Notes from the discussion about the resilient cities pilot discussion 

Present: Philipp, SteveM, SteveR, ericP, Bill, PhilA, PeterW

What is the goal of the data integration. what are questions.  Model exists already.

What is impact of change x to transportation system on infant mortality/pulmonary disease

resilience-- how will city respond to bridge collapse, power station failure, bus driver strike

Model focus is planning. Scenario exploration; (predicting effects of future decsions)

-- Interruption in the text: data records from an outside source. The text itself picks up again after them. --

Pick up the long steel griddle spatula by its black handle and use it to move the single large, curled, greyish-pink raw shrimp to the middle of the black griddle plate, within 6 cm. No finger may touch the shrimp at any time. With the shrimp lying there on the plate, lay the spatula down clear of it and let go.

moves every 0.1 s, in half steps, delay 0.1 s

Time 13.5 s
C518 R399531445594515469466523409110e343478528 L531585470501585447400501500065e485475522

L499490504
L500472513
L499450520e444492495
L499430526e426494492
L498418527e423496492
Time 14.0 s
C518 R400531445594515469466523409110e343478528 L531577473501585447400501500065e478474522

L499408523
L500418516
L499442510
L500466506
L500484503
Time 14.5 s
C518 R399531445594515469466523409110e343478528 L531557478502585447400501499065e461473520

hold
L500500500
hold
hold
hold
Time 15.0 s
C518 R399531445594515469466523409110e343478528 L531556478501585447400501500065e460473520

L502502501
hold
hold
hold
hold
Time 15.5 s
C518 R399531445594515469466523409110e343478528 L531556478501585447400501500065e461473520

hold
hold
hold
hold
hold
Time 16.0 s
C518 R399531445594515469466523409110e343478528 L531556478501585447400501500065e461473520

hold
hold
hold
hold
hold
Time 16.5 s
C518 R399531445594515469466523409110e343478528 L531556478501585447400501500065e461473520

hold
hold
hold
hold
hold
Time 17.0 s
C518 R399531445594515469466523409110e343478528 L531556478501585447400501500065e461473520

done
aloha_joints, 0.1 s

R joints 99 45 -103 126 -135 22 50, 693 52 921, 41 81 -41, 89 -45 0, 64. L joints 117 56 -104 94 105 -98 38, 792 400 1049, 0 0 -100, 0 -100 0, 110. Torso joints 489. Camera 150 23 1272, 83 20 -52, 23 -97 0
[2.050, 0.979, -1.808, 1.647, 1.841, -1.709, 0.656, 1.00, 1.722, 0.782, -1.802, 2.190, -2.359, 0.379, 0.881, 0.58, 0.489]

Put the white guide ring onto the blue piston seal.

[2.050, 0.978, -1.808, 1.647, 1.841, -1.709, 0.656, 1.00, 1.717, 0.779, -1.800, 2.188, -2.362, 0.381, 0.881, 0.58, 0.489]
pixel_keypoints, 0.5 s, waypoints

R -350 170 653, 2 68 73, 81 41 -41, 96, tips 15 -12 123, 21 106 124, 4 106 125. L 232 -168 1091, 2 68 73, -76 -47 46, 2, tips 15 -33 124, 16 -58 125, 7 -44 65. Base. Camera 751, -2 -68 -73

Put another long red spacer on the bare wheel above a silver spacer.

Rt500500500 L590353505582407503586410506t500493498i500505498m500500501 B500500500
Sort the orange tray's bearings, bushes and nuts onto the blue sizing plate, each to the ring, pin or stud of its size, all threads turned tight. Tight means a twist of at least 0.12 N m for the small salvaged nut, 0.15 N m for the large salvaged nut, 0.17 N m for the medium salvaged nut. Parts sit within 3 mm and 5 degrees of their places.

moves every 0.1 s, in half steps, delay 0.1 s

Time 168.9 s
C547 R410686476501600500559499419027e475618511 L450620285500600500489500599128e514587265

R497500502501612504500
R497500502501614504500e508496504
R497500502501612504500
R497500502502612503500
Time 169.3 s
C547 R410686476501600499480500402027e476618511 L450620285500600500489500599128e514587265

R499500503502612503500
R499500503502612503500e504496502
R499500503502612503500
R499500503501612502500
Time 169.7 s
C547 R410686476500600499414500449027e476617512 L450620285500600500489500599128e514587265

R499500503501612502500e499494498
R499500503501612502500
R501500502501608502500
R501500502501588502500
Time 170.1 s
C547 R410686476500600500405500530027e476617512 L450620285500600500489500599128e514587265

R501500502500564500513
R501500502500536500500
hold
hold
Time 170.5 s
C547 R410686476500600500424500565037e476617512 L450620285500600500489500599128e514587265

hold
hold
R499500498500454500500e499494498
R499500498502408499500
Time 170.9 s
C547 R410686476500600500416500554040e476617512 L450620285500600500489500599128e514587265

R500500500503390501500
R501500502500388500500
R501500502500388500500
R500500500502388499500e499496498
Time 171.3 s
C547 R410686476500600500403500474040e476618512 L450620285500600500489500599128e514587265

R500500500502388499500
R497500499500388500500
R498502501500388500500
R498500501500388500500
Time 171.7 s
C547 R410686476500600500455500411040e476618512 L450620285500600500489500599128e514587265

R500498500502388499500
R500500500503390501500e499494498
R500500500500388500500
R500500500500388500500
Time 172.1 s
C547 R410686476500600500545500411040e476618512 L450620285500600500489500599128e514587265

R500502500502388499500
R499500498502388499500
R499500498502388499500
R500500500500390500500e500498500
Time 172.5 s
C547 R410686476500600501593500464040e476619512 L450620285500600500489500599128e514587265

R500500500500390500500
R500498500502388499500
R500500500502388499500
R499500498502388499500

Problem of correlation not necessarily indicating causality. (trying to establish effects of actual decisions)

Data survey from

Data specification description of spatial data is insufficient to understand how it works

Many of the datasets have lat long, 

Travel inventory has locations by city, community, and neighborhood (but many trips don't have neighborhood). There is also an identifier for household, but couldn't tell if households are located. Data also include whether trips on food, by bus, by car. Spatial resolution possible by household, possible by barrio (neighborhood), reliable by community.  Need centroids for the town, district and neighborhood designations.

hospitalization diagnosis  data is aggregated by year, need better resolution; air quality data from sensors is reported by hour.

need higher temporal resolution on hospitalization to correlate with air quality data.

In general data in the inventory appears well curated.

Afternoon session

Data we've looked at generally contains a geography.

Situation is as simple as it gets: single city/administration so there is already some harmonisation.

The data is basically fine - could do with some enhancement, connecting to metadata, identifying code lists etc.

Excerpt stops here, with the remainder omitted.